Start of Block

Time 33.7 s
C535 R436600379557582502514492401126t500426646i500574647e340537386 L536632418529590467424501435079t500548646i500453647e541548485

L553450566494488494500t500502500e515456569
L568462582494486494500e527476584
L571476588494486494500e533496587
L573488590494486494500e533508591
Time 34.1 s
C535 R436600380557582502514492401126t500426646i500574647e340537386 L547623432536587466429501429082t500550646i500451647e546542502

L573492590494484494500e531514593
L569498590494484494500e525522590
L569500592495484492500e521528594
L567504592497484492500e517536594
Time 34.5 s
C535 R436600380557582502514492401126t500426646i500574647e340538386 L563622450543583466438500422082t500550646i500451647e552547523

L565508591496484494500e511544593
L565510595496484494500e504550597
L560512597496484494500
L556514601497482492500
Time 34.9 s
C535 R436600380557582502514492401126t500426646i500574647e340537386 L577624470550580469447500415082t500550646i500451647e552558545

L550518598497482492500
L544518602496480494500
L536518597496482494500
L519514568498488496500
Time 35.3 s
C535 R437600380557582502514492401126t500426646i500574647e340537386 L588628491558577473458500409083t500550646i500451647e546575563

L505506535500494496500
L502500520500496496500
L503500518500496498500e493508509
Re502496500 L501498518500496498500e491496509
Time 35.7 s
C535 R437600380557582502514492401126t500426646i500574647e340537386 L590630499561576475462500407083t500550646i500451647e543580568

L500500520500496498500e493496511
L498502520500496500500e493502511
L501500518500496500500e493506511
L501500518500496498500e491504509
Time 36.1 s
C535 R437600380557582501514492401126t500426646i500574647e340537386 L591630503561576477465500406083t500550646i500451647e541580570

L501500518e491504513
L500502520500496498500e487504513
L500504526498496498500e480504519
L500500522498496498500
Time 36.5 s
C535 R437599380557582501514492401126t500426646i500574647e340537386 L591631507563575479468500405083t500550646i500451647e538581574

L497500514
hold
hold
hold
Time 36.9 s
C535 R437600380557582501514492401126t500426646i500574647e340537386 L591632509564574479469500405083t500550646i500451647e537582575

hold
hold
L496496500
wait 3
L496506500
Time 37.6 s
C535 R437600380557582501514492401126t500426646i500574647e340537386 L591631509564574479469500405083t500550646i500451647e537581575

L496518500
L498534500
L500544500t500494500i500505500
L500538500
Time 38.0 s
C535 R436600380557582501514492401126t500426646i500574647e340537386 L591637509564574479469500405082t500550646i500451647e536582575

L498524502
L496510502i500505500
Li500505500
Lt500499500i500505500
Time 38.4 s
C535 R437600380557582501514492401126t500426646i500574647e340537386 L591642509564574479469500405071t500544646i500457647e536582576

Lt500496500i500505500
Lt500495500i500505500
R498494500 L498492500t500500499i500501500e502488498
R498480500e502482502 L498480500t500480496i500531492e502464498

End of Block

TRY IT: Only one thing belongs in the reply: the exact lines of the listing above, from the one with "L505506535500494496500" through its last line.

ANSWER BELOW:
L505506535500494496500
L502500520500496496500
L503500518500496498500e493508509
Re502496500 L501498518500496498500e491496509
Time 35.7 s
C535 R437600380557582502514492401126t500426646i500574647e340537386 L590630499561576475462500407083t500550646i500451647e543580568

L500500520500496498500e493496511
L498502520500496500500e493502511
L501500518500496500500e493506511
L501500518500496498500e491504509
Time 36.1 s
C535 R437600380557582501514492401126t500426646i500574647e340537386 L591630503561576477465500406083t500550646i500451647e541580570

L501500518e491504513
L500502520500496498500e487504513
L500504526498496498500e480504519
L500500522498496498500
Time 36.5 s
C535 R437599380557582501514492401126t500426646i500574647e340537386 L591631507563575479468500405083t500550646i500451647e538581574

L497500514
hold
hold
hold
Time 36.9 s
C535 R437600380557582501514492401126t500426646i500574647e340537386 L591632509564574479469500405083t500550646i500451647e537582575

hold
hold
L496496500
wait 3
L496506500
Time 37.6 s
C535 R437600380557582501514492401126t500426646i500574647e340537386 L591631509564574479469500405083t500550646i500451647e537581575

L496518500
L498534500
L500544500t500494500i500505500
L500538500
Time 38.0 s
C535 R436600380557582501514492401126t500426646i500574647e340537386 L591637509564574479469500405082t500550646i500451647e536582575

L498524502
L496510502i500505500
Li500505500
Lt500499500i500505500
Time 38.4 s
C535 R437600380557582501514492401126t500426646i500574647e340537386 L591642509564574479469500405071t500544646i500457647e536582576

Lt500496500i500505500
Lt500495500i500505500
R498494500 L498492500t500500499i500501500e502488498
R498480500e502482502 L498480500t500480496i500531492e502464498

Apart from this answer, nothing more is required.